Patients report greater satiety with Mounjaro, facilitating adherence to low-calorie diets. However, both drugs require lifestyle changes, such as balanced nutrition and exercise, to maximize results. Lack of nutritional guidance can limit the benefits of both.

Side effects

Both drugs have side effects, but Mounjaro tends to be better tolerated. Nausea, vomiting, and diarrhea are common in the first months, affecting about 30% of Ozempic patients and 20% of Mounjaro users. Tirzepatide, due to its more selective action, reduces the incidence of gastrointestinal discomfort, per 2024 clinical trials.

  • Ozempic: Nausea (30%), diarrhea (15%), risk of pancreatitis.
  • Mounjaro: Nausea (20%), constipation (10%), fewer severe events.
  • Tolerance: Mounjaro has 10% lower dropout rates due to side effects.
  • Rare risks: Both may cause gallbladder issues.

Ozempic, initially designed for diabetes, may cause more side effects in patients without the condition, such as hypoglycemia at improper doses. Mounjaro, developed for both obesity and diabetes, has a safer profile, with fewer treatment discontinuations. Patients with a history of pancreatitis or gallbladder disease should avoid both.
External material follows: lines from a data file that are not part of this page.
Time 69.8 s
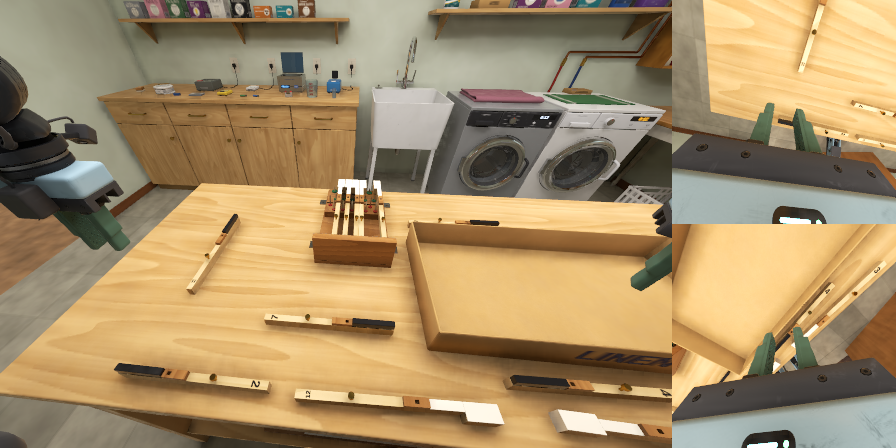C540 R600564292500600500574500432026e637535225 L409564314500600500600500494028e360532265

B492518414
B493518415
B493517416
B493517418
Gradual administration, starting with low doses, minimizes side effects. Doctors recommend beginning with 0.25 mg of Ozempic or 2.5 mg of Mounjaro, increasing every four weeks. Patients should report persistent symptoms, like severe abdominal pain, for immediate evaluation.

Price and accessibility

Cost is a decisive factor in choosing between Mounjaro and Ozempic. In Brazil, Mounjaro launched in May 2025 with prices ranging from R$ 1,406.75 for the 2.5 mg dose to R$ 2,384.34 for the 15 mg dose. Ozempic, well-established, starts at R$ 900 for the 0.5 mg dose, with the 1 mg dose ranging up to R$ 1,200, depending on the region and pharmacy.
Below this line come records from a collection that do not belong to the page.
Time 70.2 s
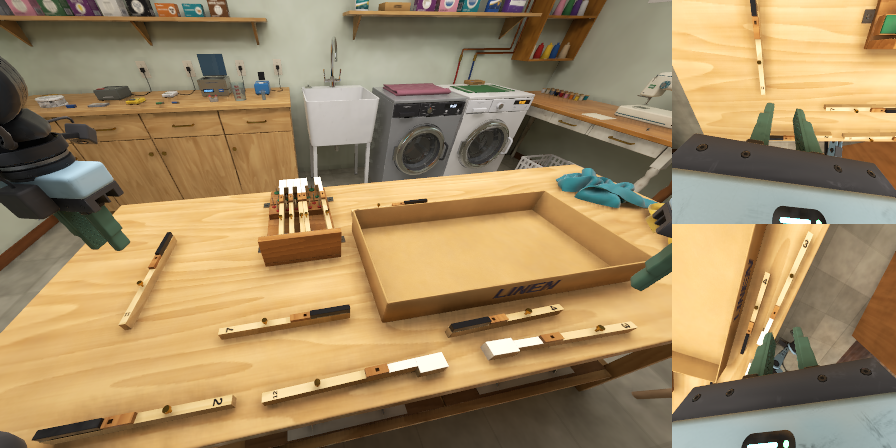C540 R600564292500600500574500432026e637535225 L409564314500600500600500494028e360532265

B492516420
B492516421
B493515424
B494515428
Mounjaro’s higher cost reflects its innovation and lack of generics. Ozempic benefits from wider distribution and negotiations with health plans, which partially cover costs in some cases. Patients without coverage bear the full price, making Ozempic more accessible for most.
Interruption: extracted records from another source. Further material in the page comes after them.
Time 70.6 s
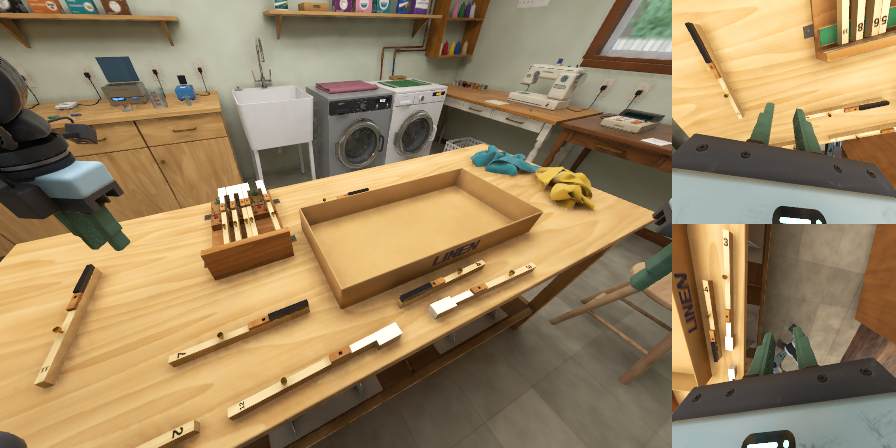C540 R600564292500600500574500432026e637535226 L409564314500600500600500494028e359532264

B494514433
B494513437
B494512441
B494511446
  • Mounjaro: R$ 1,406.75 to R$ 2,384.34 per monthly dose.
  • Ozempic: R$ 900 to R$ 1,200 per monthly dose.
  • Coverage: Ozempic has broader inclusion in health plans.
  • Availability: Mounjaro is still limited in some regions.

Mounjaro’s importation, approved by Anvisa in 2024, increased its availability, but logistics remain a challenge. Major pharmacies in cities like São Paulo and Rio de Janeiro stock the drug, while Ozempic is available nationwide. Patients in remote areas may struggle to access Mounjaro.

Approved indications

Ozempic was initially approved for type 2 diabetes, with off-label use for weight loss gaining popularity. Semaglutide reduces glycemia and body weight, indicated for patients with a body mass index (BMI) above 27 with comorbidities or above 30. Mounjaro, approved for diabetes and obesity, has a broader indication, covering patients with a BMI as low as 25 in some cases.

Mounjaro is particularly effective for patients with severe insulin resistance, while Ozempic suffices for moderate cases. Both require a prescription and regular monitoring of glycemia, kidney function, and other parameters. Use without clinical indication, such as for aesthetic purposes, is discouraged due to risks.